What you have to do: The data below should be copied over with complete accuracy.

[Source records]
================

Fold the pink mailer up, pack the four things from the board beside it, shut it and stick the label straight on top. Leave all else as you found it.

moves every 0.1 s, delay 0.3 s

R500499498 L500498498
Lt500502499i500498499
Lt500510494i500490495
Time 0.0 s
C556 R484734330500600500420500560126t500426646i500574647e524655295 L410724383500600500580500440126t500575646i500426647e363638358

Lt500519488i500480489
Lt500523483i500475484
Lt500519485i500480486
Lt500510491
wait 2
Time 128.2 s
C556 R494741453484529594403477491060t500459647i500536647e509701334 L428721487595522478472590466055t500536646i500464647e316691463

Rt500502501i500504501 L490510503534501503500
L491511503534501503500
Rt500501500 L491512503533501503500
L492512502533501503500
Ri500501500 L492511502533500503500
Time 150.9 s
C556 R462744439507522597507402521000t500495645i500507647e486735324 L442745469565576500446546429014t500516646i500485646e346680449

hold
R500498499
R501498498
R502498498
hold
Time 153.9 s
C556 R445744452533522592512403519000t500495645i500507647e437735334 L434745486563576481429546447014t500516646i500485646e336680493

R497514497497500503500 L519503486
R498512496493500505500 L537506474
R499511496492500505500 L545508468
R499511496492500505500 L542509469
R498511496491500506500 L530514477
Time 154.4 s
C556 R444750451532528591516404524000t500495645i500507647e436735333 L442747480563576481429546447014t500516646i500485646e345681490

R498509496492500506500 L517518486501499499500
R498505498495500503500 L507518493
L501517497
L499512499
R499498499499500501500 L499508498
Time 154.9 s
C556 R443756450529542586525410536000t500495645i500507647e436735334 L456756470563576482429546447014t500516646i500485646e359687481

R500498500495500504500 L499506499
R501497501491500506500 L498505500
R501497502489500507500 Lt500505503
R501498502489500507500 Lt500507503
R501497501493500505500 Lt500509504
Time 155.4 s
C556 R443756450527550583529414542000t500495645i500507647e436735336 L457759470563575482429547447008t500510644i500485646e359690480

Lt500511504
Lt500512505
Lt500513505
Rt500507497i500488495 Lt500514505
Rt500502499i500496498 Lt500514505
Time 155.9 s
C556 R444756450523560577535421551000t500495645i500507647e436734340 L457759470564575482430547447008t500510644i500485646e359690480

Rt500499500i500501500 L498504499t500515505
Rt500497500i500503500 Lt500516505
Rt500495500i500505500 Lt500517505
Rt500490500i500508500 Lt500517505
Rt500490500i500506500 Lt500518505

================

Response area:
Fold the pink mailer up, pack the four things from the board beside it, shut it and stick the label straight on top. Leave all else as you found it.

moves every 0.1 s, delay 0.3 s

R500499498 L500498498
Lt500502499i500498499
Lt500510494i500490495
Time 0.0 s
C556 R484734330500600500420500560126t500426646i500574647e524655295 L410724383500600500580500440126t500575646i500426647e363638358

Lt500519488i500480489
Lt500523483i500475484
Lt500519485i500480486
Lt500510491
wait 2
Time 128.2 s
C556 R494741453484529594403477491060t500459647i500536647e509701334 L428721487595522478472590466055t500536646i500464647e316691463

Rt500502501i500504501 L490510503534501503500
L491511503534501503500
Rt500501500 L491512503533501503500
L492512502533501503500
Ri500501500 L492511502533500503500
Time 150.9 s
C556 R462744439507522597507402521000t500495645i500507647e486735324 L442745469565576500446546429014t500516646i500485646e346680449

hold
R500498499
R501498498
R502498498
hold
Time 153.9 s
C556 R445744452533522592512403519000t500495645i500507647e437735334 L434745486563576481429546447014t500516646i500485646e336680493

R497514497497500503500 L519503486
R498512496493500505500 L537506474
R499511496492500505500 L545508468
R499511496492500505500 L542509469
R498511496491500506500 L530514477
Time 154.4 s
C556 R444750451532528591516404524000t500495645i500507647e436735333 L442747480563576481429546447014t500516646i500485646e345681490

R498509496492500506500 L517518486501499499500
R498505498495500503500 L507518493
L501517497
L499512499
R499498499499500501500 L499508498
Time 154.9 s
C556 R443756450529542586525410536000t500495645i500507647e436735334 L456756470563576482429546447014t500516646i500485646e359687481

R500498500495500504500 L499506499
R501497501491500506500 L498505500
R501497502489500507500 Lt500505503
R501498502489500507500 Lt500507503
R501497501493500505500 Lt500509504
Time 155.4 s
C556 R443756450527550583529414542000t500495645i500507647e436735336 L457759470563575482429547447008t500510644i500485646e359690480

Lt500511504
Lt500512505
Lt500513505
Rt500507497i500488495 Lt500514505
Rt500502499i500496498 Lt500514505
Time 155.9 s
C556 R444756450523560577535421551000t500495645i500507647e436734340 L457759470564575482430547447008t500510644i500485646e359690480

Rt500499500i500501500 L498504499t500515505
Rt500497500i500503500 Lt500516505
Rt500495500i500505500 Lt500517505
Rt500490500i500508500 Lt500517505
Rt500490500i500506500 Lt500518505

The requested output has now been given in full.